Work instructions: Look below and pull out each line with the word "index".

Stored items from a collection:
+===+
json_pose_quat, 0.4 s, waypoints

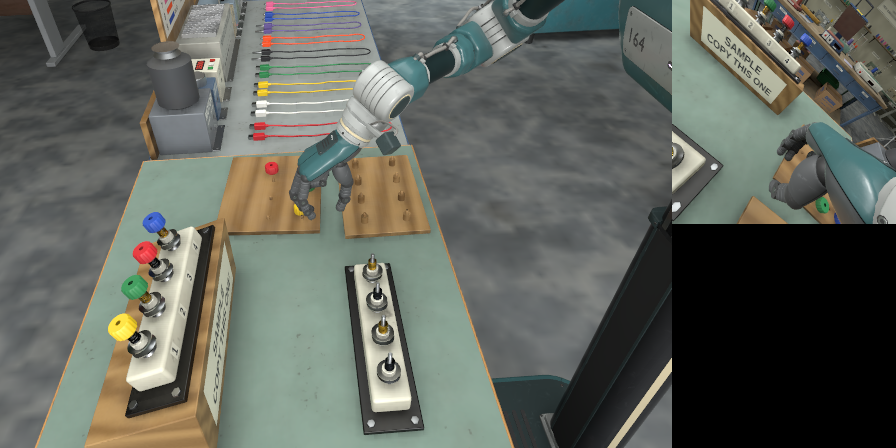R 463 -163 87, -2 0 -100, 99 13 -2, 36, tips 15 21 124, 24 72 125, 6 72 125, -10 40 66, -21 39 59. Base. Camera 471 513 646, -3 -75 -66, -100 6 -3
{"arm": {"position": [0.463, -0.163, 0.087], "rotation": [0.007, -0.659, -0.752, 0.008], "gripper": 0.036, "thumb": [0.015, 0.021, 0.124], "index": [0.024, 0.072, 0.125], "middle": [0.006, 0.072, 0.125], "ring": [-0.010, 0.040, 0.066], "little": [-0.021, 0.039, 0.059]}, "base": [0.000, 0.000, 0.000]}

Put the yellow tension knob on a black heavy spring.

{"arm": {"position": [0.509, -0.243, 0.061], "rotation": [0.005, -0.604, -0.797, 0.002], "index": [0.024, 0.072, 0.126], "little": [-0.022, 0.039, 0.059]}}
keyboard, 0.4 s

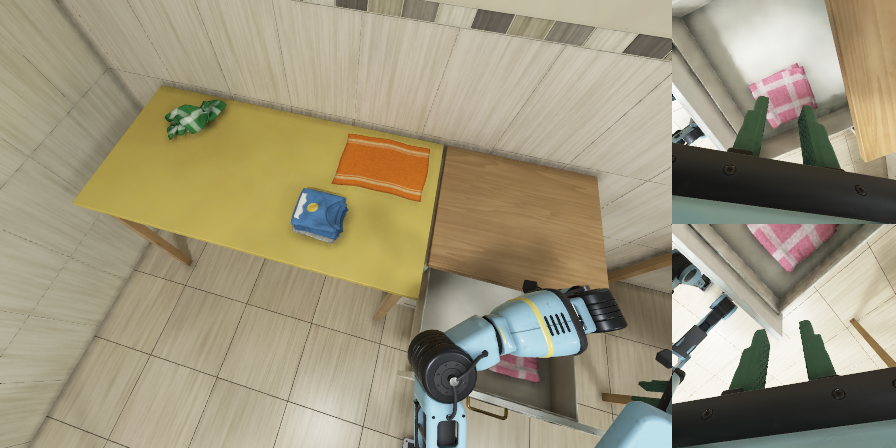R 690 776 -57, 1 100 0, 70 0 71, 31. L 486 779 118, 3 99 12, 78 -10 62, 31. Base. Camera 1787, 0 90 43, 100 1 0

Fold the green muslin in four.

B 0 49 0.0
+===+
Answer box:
{"arm": {"position": [0.463, -0.163, 0.087], "rotation": [0.007, -0.659, -0.752, 0.008], "gripper": 0.036, "thumb": [0.015, 0.021, 0.124], "index": [0.024, 0.072, 0.125], "middle": [0.006, 0.072, 0.125], "ring": [-0.010, 0.040, 0.066], "little": [-0.021, 0.039, 0.059]}, "base": [0.000, 0.000, 0.000]}
{"arm": {"position": [0.509, -0.243, 0.061], "rotation": [0.005, -0.604, -0.797, 0.002], "index": [0.024, 0.072, 0.126], "little": [-0.022, 0.039, 0.059]}}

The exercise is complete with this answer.